KKR sells Omnetica, bids for recycler

Following the sale of IT services provider Omnetica to UK trade buyer Kingston comes news of KKR’s recommended €260m takeover bid for German recycling company Duales System.

Global buyout house Kohlberg Kravis Roberts (KKR) has sold its interest in UK-based IT services provider Omnetica to UK telecoms provider Kingston Communications for £169 million (€245 million; $327 million).


KKR elected to receive its consideration in the form of cash and shares, taking a 25 percent stake in Kingston going forward. The £169 million purchase price comprised £99 million in cash plus the issue of £70 million of new shares in Kingston.


KKR acquired Omnetica as part of a portfolio of seven companies from German industrial conglomerate Siemens in July 2002. KKR paid €1.7 billion for the portfolio, acquired through a holding company, Demag Holding, in which Siemens retained a 19 percent stake.

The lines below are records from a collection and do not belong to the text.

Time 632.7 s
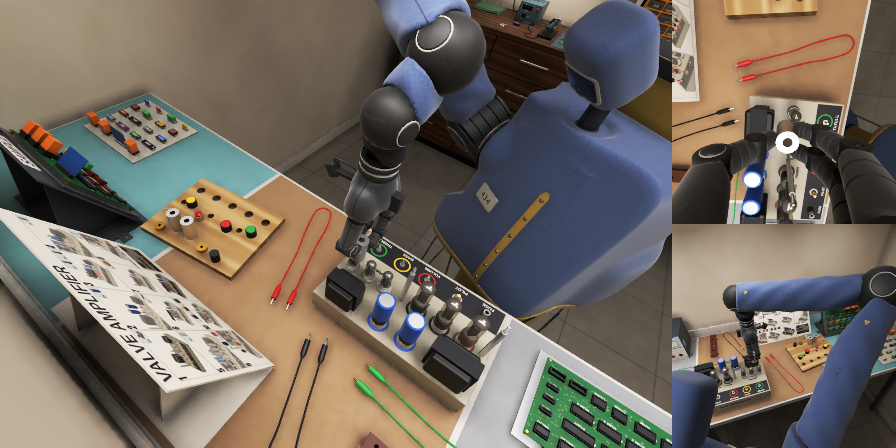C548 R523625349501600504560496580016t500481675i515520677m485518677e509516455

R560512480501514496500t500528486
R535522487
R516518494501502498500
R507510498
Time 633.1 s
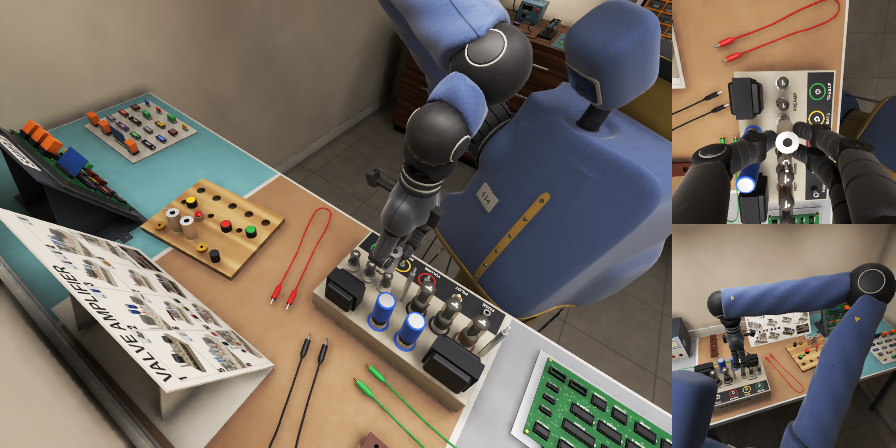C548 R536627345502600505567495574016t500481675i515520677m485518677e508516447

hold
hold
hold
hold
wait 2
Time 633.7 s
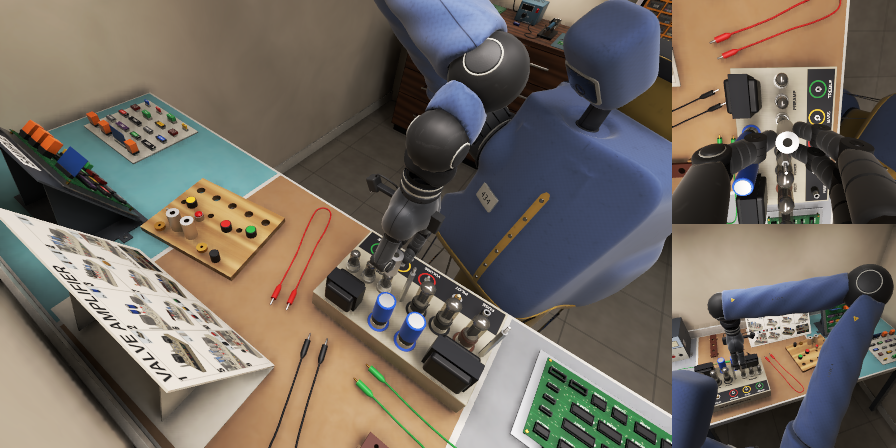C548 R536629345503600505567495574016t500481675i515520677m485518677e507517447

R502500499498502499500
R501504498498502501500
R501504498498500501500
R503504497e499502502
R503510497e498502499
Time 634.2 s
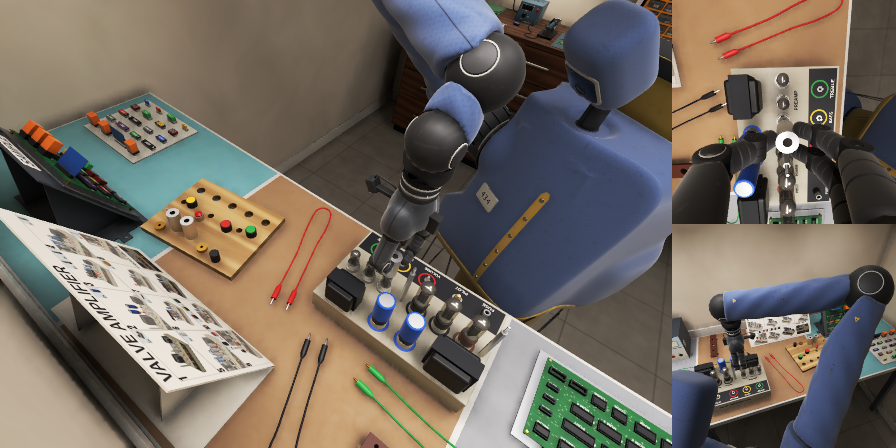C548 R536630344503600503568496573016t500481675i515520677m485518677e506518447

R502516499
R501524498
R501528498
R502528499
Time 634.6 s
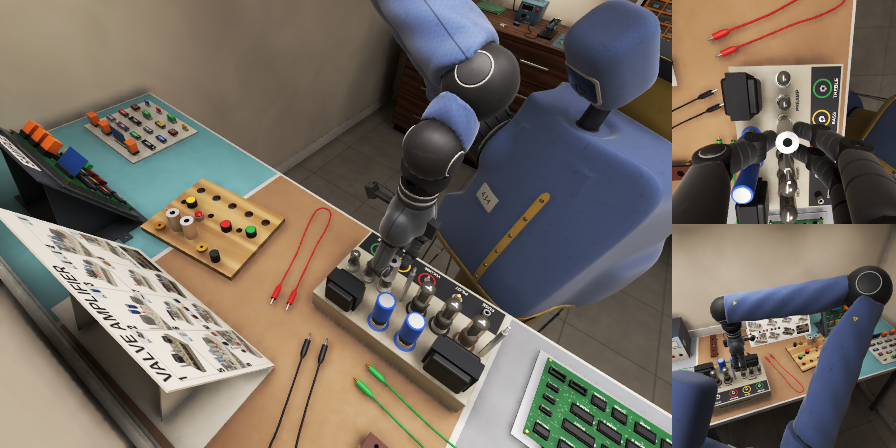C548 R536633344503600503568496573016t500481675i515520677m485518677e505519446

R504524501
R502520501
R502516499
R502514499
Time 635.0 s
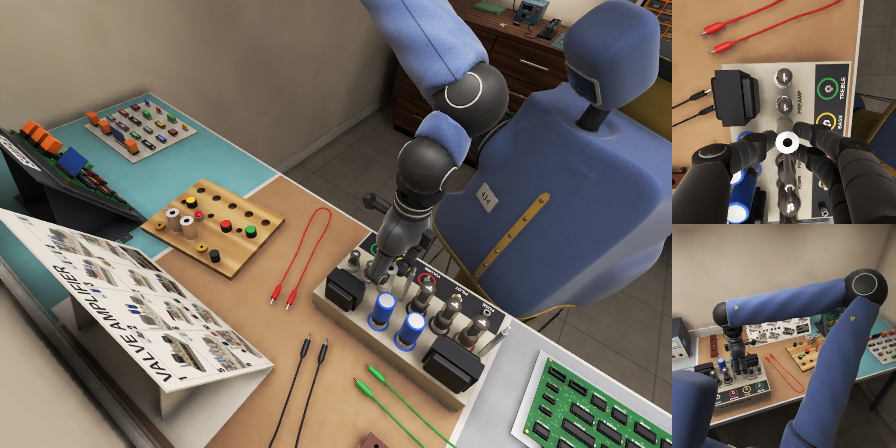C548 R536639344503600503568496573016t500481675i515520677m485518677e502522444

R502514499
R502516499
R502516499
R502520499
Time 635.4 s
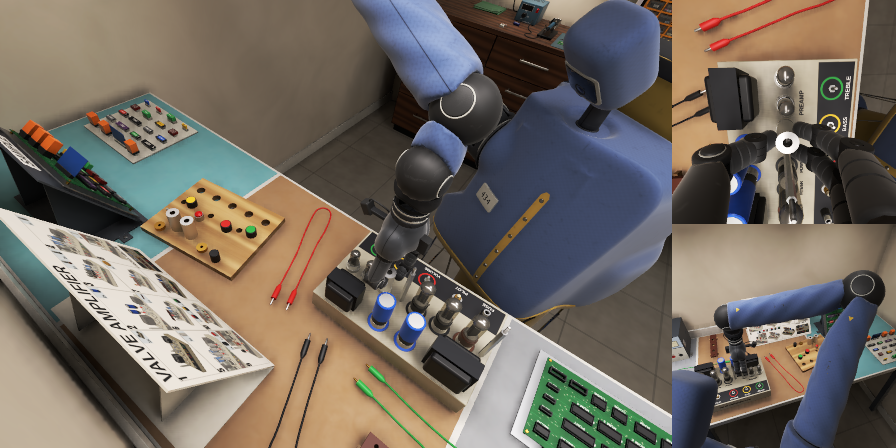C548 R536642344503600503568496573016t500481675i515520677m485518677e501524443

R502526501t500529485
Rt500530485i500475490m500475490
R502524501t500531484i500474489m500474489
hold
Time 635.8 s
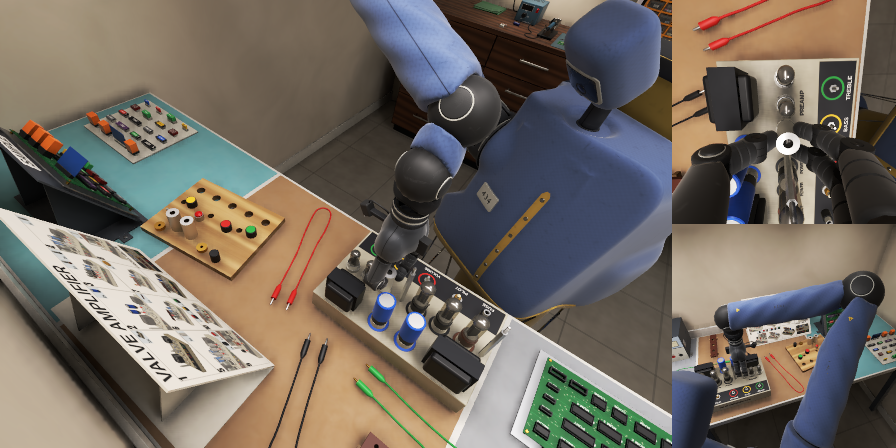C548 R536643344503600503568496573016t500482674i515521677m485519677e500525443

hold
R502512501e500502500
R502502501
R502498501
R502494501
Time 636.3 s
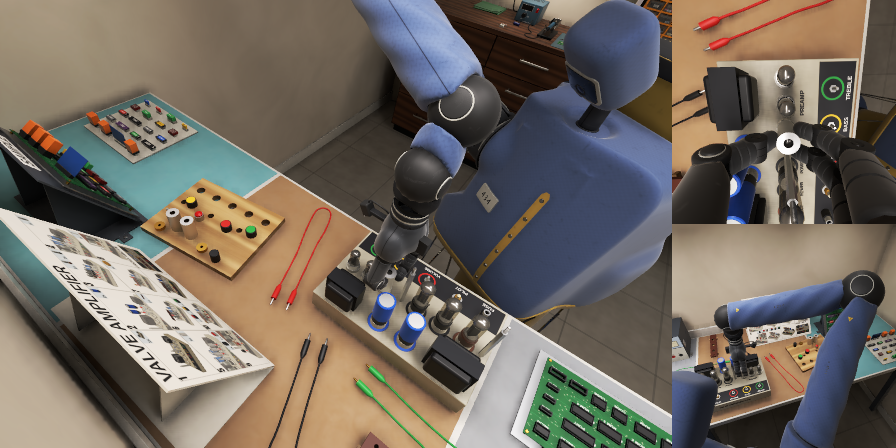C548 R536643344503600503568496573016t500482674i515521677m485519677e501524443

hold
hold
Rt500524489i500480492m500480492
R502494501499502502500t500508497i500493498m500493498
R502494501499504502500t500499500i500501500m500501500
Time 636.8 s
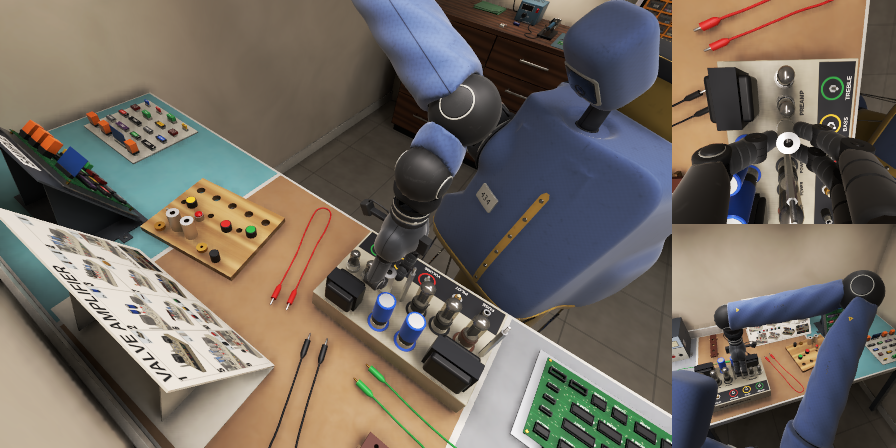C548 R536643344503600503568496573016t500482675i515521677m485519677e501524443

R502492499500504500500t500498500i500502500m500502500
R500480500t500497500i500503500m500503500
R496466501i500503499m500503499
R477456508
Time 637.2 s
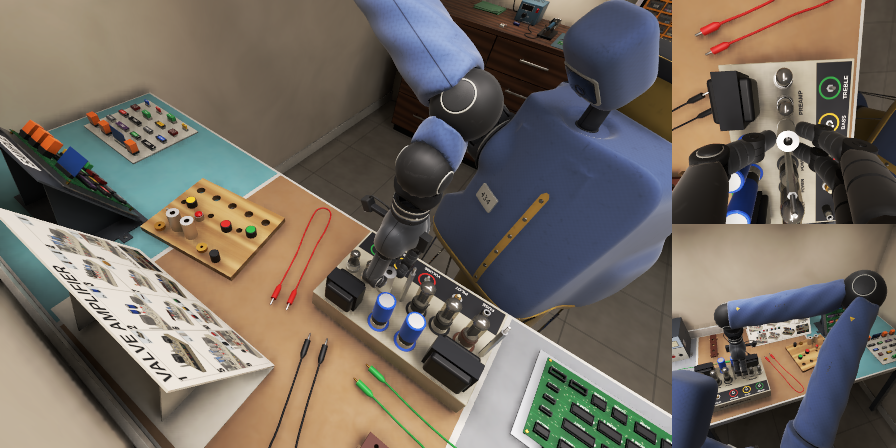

Of the seven companies acquired by Demag, Omnetica is the third to be sold, following the dispositions in July this year of hydraulic equipment manufacturer Stabilus to Montagu Private Equity and the sale of Swiss electricity metering firm Landis & Gyr to Australian-based Bayard Energy.


The transaction was led for KKR by London-based executives Johannes Huth, who will become a non-executive director of Kingston, and Oliver Haarmann. Huth was recently appointed head of KKR’s European operation following the return of predecessor Ned Gilhuly to the firm’s Californian office.


In separate news, KKR has launched a €260 million recommended takeover bid for Duales System Deutschland (DSD), a German non-profit recycling company.


DSD collects and recycles used packaging in Germany. The company was recently ordered by Germany’s competition regulator to sell at least 75 percent of the company to outsiders to end its monopoly in the German market.


DSD is a non-profit making, non-listed company, with around 550 corporate shareholders, including retail company Metro and consumer chemicals giant Henkel. The deal requires 95 percent shareholder approval before the closing date of December 23.


Commenting on the transaction, KKR’s Reinhard Gorenflos told the Financial Times: “We like complex transactions which are atypical from normal investment perspectives.” Gorenflos said that DSD would look to expand its product lines, which had previously been forbidden and develop the business internationally.